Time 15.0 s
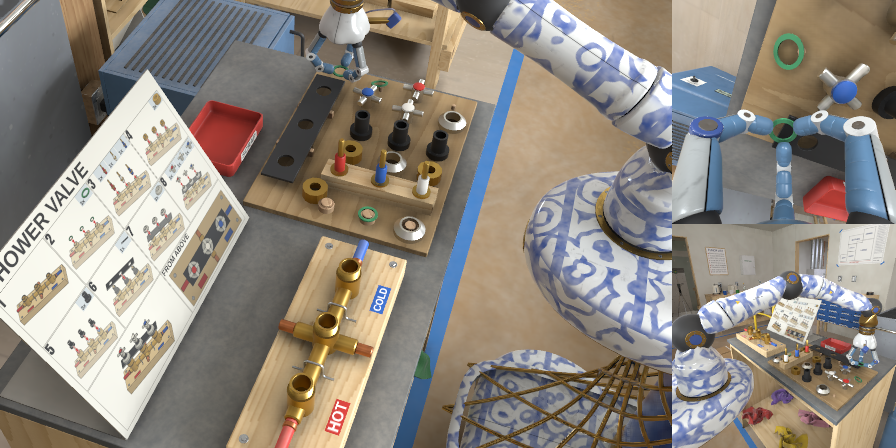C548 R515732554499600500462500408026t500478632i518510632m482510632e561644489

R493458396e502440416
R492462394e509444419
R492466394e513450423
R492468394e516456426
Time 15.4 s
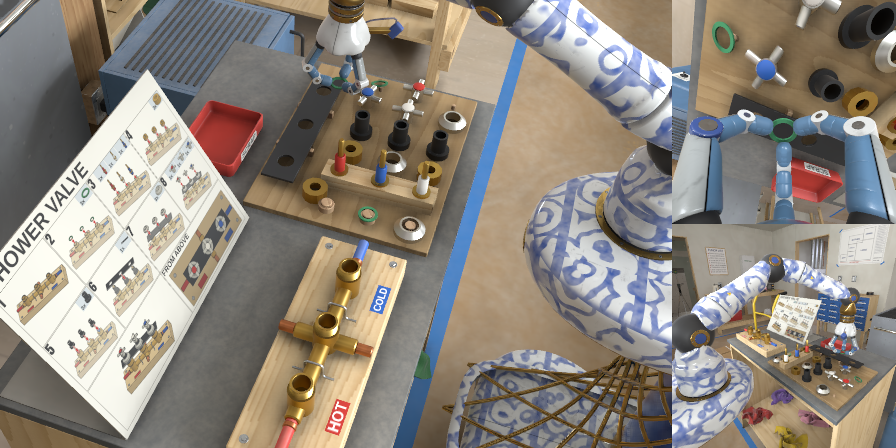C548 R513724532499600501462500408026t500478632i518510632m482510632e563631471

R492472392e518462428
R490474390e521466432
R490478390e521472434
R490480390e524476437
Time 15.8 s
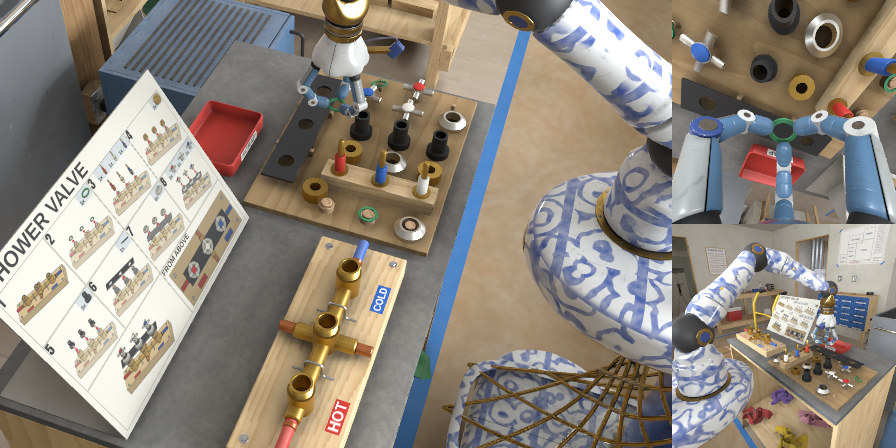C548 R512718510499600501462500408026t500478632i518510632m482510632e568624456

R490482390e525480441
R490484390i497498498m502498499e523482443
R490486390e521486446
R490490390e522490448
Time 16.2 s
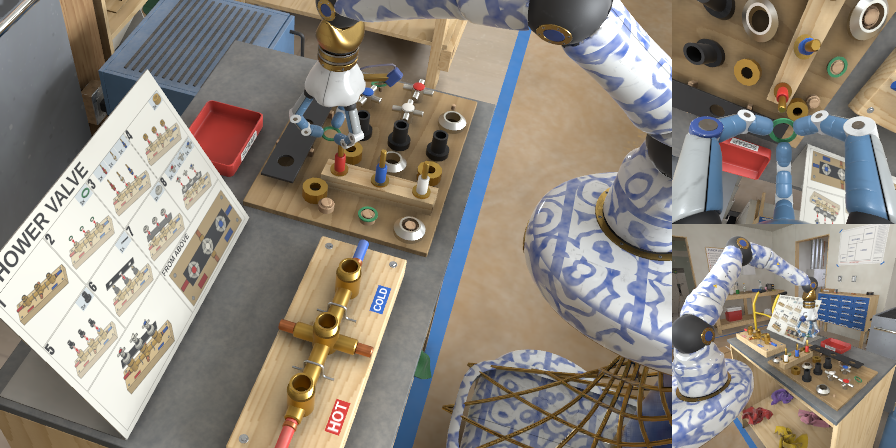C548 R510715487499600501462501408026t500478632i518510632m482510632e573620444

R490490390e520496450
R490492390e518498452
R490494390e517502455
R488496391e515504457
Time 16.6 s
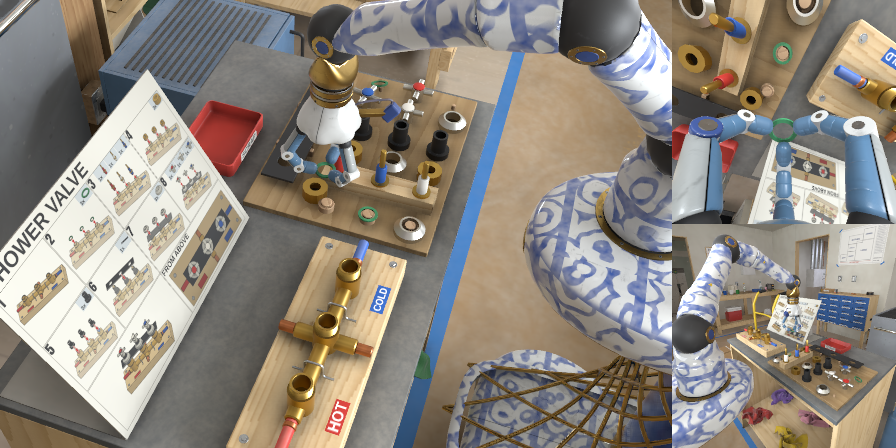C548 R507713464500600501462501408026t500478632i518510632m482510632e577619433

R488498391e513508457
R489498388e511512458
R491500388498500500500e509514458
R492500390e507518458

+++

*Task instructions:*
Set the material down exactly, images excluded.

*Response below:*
Time 15.0 s
C548 R515732554499600500462500408026t500478632i518510632m482510632e561644489

R493458396e502440416
R492462394e509444419
R492466394e513450423
R492468394e516456426
Time 15.4 s
C548 R513724532499600501462500408026t500478632i518510632m482510632e563631471

R492472392e518462428
R490474390e521466432
R490478390e521472434
R490480390e524476437
Time 15.8 s
C548 R512718510499600501462500408026t500478632i518510632m482510632e568624456

R490482390e525480441
R490484390i497498498m502498499e523482443
R490486390e521486446
R490490390e522490448
Time 16.2 s
C548 R510715487499600501462501408026t500478632i518510632m482510632e573620444

R490490390e520496450
R490492390e518498452
R490494390e517502455
R488496391e515504457
Time 16.6 s
C548 R507713464500600501462501408026t500478632i518510632m482510632e577619433

R488498391e513508457
R489498388e511512458
R491500388498500500500e509514458
R492500390e507518458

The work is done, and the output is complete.